Women have been the political spine of the struggle for freedom and liberation of Palestine across generations. It has been their strength, resilience and fearlessness that have kept the resistance alive.
During her acceptance speech in August at the Democratic National Convention, US Vice President Kamala Harris heaped praise on her mother.
She spoke proudly of a childhood full of promise, forged by a single mother who taught her to dream big.
As Harris paid homage to her mother, I thought of how Israel has done everything in its power to ensure that there be no childhood “full of promise” for Palestinian children.
During the time she accepted the presidential nomination, across the ocean, Israel accelerated its genocidal war on Gazan families.
The Democratic standard-bearer advocates for a woman’s right to an abortion and decries sexism and racism, but has no explanation as to why the United States continues to buttress an Israeli regime populated with right-wing racists eager to kill women and babies in Gaza.
The emphasis at the convention was on freedom, joy and just futures for all Americans. Possibilities and visions the Biden-Harris administration has denied all Palestinian mothers, fathers and children owing to their embrace of apartheid Israel.
Despite countless United Nations reports on the state of Palestinian women in Occupied Palestine, little has changed.
The struggle for freedom and self-determination for their progeny and themselves did not begin on October 7, 2023.

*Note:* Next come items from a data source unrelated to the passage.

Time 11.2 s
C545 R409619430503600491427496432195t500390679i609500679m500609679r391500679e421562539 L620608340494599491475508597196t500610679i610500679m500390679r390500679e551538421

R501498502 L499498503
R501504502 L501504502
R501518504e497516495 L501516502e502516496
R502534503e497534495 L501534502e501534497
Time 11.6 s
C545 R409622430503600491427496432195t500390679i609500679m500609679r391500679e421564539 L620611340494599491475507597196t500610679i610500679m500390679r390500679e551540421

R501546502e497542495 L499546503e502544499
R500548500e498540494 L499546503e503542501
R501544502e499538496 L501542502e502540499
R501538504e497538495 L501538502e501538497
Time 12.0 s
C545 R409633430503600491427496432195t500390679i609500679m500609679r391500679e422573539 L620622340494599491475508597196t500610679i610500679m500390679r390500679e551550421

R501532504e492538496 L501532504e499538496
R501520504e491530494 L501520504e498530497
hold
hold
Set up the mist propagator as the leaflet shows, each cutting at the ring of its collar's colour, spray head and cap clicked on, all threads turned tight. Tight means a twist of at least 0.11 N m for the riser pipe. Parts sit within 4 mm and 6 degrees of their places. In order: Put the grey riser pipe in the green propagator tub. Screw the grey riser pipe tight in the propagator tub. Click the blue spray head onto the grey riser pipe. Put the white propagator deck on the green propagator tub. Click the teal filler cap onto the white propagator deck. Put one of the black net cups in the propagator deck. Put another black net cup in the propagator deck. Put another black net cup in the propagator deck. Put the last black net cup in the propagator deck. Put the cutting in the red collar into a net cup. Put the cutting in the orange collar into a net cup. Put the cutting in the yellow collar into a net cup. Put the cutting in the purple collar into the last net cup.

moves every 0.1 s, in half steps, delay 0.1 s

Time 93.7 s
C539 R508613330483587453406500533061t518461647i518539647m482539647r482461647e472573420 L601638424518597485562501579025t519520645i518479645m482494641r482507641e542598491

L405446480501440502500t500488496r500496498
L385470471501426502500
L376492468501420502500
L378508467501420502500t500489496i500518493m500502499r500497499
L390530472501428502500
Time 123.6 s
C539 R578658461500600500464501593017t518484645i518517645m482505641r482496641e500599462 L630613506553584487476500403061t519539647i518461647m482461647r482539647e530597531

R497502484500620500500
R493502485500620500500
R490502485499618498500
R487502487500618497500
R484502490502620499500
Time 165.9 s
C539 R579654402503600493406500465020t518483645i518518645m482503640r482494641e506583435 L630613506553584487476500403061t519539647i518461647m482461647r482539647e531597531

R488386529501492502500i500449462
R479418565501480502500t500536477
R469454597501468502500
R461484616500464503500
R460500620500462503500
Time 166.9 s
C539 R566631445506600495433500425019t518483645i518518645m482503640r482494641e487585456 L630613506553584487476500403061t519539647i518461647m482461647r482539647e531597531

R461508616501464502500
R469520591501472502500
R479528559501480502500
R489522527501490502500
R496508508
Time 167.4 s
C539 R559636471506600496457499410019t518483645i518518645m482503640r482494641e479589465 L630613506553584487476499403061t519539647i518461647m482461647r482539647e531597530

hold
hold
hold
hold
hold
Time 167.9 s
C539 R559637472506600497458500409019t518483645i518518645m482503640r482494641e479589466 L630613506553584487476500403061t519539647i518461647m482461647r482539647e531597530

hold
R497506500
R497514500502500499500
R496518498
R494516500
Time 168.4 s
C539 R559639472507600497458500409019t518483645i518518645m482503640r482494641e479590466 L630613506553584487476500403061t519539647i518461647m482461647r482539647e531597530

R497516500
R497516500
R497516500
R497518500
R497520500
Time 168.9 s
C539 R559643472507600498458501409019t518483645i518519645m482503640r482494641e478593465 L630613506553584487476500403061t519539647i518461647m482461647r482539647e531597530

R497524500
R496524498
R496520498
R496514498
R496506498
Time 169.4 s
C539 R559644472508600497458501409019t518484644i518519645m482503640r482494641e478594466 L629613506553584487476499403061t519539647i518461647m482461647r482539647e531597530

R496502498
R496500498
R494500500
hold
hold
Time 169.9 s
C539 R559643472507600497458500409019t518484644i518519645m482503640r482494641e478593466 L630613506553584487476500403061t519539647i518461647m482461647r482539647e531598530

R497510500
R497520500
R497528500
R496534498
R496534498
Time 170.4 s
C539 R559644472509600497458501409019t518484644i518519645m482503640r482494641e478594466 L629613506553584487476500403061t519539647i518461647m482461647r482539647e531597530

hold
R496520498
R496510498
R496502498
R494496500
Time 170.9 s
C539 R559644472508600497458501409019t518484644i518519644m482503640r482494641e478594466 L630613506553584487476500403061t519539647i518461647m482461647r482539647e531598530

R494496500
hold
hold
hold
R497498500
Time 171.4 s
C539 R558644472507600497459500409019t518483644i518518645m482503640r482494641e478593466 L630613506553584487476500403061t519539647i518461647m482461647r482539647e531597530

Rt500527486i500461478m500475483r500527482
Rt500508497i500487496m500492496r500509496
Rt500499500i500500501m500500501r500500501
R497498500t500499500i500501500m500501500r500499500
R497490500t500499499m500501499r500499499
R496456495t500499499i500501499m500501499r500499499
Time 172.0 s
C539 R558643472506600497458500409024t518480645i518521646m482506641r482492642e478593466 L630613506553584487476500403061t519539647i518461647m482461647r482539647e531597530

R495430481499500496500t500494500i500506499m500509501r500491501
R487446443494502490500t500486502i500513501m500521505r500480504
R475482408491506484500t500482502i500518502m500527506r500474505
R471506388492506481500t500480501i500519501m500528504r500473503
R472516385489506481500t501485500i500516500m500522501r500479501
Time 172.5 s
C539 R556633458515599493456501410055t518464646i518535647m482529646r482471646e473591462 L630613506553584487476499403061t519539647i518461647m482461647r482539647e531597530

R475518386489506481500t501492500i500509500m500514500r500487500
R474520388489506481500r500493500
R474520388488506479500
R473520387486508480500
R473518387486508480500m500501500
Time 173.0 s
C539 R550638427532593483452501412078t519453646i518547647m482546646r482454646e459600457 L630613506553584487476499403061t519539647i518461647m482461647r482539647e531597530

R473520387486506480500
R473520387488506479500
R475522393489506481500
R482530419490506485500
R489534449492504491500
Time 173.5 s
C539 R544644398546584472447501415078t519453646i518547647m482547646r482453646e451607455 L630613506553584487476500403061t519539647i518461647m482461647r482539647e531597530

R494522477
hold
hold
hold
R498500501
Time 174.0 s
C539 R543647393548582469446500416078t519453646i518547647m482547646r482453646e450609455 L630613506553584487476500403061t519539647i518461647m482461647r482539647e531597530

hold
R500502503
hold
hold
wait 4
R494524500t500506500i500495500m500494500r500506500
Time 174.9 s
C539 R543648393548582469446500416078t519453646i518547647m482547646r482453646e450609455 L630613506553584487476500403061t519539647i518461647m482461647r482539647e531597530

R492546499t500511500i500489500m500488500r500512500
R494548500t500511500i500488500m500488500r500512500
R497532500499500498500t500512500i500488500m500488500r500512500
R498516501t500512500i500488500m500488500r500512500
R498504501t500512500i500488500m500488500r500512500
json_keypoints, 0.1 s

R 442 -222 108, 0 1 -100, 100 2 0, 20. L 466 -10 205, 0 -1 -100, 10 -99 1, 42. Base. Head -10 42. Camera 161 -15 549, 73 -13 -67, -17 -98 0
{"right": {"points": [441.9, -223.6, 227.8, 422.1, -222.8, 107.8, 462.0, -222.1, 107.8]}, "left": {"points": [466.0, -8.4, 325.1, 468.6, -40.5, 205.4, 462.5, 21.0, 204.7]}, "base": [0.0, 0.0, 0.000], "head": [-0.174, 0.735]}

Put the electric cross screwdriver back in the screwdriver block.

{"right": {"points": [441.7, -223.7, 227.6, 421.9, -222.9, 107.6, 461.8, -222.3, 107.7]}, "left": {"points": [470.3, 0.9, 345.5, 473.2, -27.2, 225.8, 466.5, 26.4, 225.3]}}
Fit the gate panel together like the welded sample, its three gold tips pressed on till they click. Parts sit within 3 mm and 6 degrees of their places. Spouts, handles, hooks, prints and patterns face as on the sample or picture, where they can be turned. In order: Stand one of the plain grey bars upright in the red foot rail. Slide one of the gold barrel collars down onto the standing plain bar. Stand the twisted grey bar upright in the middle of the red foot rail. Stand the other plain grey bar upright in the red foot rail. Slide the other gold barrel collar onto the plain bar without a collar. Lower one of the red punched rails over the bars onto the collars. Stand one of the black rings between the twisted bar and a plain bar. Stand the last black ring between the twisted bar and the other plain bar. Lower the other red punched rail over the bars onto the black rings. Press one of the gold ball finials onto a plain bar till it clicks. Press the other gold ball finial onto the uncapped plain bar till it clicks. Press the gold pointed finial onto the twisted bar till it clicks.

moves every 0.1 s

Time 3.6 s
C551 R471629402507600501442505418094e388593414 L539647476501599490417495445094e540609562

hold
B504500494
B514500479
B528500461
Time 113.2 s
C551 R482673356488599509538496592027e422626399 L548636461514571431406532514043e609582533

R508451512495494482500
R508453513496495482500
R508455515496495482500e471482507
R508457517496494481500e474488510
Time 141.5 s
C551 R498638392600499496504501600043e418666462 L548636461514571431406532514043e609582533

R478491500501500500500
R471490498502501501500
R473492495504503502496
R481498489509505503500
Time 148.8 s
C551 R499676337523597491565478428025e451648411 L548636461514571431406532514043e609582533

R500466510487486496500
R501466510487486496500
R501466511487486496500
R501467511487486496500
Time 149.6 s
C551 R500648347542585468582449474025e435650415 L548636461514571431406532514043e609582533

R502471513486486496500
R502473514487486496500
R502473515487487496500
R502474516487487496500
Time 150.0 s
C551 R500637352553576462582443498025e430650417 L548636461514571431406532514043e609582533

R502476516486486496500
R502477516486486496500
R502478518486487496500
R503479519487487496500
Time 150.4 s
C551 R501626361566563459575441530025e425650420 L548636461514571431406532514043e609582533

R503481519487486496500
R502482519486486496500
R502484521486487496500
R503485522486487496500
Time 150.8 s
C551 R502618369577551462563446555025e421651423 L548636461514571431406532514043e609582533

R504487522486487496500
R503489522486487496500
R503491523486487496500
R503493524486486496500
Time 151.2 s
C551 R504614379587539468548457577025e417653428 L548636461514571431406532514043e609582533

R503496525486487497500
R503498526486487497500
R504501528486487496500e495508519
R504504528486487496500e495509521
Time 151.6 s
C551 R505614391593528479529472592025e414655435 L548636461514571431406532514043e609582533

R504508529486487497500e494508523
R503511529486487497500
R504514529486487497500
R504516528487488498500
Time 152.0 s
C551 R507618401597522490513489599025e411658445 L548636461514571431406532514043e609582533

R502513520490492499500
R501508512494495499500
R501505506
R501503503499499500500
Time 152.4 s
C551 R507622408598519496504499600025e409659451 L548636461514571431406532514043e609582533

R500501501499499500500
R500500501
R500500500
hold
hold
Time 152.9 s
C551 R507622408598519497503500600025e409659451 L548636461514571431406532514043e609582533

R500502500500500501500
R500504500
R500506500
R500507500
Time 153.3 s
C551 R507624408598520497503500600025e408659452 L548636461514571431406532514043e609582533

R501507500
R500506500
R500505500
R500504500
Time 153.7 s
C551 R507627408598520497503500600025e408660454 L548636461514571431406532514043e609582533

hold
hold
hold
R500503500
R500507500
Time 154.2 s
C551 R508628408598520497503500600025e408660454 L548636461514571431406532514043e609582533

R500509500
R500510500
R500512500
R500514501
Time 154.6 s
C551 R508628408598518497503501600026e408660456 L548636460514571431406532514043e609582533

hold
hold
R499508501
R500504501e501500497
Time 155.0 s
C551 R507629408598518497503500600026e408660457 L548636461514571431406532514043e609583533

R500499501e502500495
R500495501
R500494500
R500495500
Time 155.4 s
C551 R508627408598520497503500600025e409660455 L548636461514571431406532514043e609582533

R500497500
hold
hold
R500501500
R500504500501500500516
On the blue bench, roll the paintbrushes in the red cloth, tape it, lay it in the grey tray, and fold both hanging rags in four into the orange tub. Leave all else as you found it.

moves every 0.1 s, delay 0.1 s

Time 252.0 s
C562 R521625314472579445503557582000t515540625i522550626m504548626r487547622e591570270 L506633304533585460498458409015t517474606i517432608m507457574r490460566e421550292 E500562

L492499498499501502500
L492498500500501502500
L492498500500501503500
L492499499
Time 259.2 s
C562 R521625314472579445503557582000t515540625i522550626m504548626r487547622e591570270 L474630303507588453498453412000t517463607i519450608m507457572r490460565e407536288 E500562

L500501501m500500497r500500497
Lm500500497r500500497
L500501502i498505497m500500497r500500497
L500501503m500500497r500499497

Women have always been the bedrock of Palestinian life. They have held their community together despite more than seven decades of Israeli occupation and terrorism.
The women of occupied Palestine deserve safe and secure futures, where families can finally thrive.
Israel’s war on Gaza has spared no one. It has, however, impacted women in unprecedented ways.
They bear the disproportionate burden of responsibilities for their families, children and elders. Thousands of women have become widows, forced into the role of provider and protector. It is mothers and adult women who are tasked with finding ever-scarce food, yet they eat last and less than everyone else.
Against the constant fear of death, sickness, hunger, exhaustion and loss, the women of Gaza struggle to keep their families alive and united and their children shielded from the psychological trauma of war.
The faces of children seen in the morning may be gone forever by evening.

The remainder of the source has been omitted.